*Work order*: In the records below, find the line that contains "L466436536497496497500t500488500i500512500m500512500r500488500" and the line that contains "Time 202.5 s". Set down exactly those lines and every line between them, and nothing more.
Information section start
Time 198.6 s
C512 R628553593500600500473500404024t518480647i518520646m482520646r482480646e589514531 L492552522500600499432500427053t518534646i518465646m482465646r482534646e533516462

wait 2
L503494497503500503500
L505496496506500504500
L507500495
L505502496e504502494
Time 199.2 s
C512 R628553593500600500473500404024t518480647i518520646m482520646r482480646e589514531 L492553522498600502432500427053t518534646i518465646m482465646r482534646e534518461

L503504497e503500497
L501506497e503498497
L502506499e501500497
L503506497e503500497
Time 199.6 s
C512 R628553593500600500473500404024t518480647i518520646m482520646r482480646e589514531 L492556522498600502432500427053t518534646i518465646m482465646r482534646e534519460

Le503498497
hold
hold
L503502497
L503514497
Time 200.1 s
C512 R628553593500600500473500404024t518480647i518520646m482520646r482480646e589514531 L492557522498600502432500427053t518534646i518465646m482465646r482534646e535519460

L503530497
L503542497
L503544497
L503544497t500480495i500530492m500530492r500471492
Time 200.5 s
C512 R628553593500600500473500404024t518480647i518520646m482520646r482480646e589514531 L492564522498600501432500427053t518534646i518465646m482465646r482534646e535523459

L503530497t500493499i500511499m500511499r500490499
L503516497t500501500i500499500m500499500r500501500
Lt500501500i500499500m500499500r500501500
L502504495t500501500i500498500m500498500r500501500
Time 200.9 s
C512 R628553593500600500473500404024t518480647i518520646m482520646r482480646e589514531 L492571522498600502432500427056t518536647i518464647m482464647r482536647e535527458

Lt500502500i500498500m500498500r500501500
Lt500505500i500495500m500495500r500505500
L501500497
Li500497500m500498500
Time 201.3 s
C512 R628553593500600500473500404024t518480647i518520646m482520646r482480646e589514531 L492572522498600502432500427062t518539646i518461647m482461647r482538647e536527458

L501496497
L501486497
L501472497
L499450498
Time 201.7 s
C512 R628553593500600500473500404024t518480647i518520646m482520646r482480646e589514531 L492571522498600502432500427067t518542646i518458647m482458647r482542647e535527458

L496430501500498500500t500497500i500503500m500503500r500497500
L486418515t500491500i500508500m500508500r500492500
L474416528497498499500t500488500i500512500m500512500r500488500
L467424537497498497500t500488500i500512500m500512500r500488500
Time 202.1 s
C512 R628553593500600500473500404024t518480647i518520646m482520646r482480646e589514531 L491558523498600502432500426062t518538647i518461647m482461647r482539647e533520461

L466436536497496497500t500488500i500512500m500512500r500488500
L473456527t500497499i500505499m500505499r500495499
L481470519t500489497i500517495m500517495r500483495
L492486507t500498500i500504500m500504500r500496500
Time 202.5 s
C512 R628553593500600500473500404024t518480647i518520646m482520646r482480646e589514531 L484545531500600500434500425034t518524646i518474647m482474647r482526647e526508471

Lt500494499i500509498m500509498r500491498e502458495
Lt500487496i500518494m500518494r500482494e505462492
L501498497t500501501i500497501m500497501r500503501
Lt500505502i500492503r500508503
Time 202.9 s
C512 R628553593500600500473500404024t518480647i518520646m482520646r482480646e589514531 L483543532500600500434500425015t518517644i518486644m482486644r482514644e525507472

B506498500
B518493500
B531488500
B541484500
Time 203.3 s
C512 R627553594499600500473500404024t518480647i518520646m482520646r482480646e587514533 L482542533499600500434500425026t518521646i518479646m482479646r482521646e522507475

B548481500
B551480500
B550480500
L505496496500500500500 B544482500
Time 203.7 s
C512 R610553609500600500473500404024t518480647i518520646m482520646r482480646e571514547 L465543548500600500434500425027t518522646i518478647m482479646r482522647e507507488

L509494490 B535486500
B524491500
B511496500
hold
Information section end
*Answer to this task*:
L466436536497496497500t500488500i500512500m500512500r500488500
L473456527t500497499i500505499m500505499r500495499
L481470519t500489497i500517495m500517495r500483495
L492486507t500498500i500504500m500504500r500496500
Time 202.5 s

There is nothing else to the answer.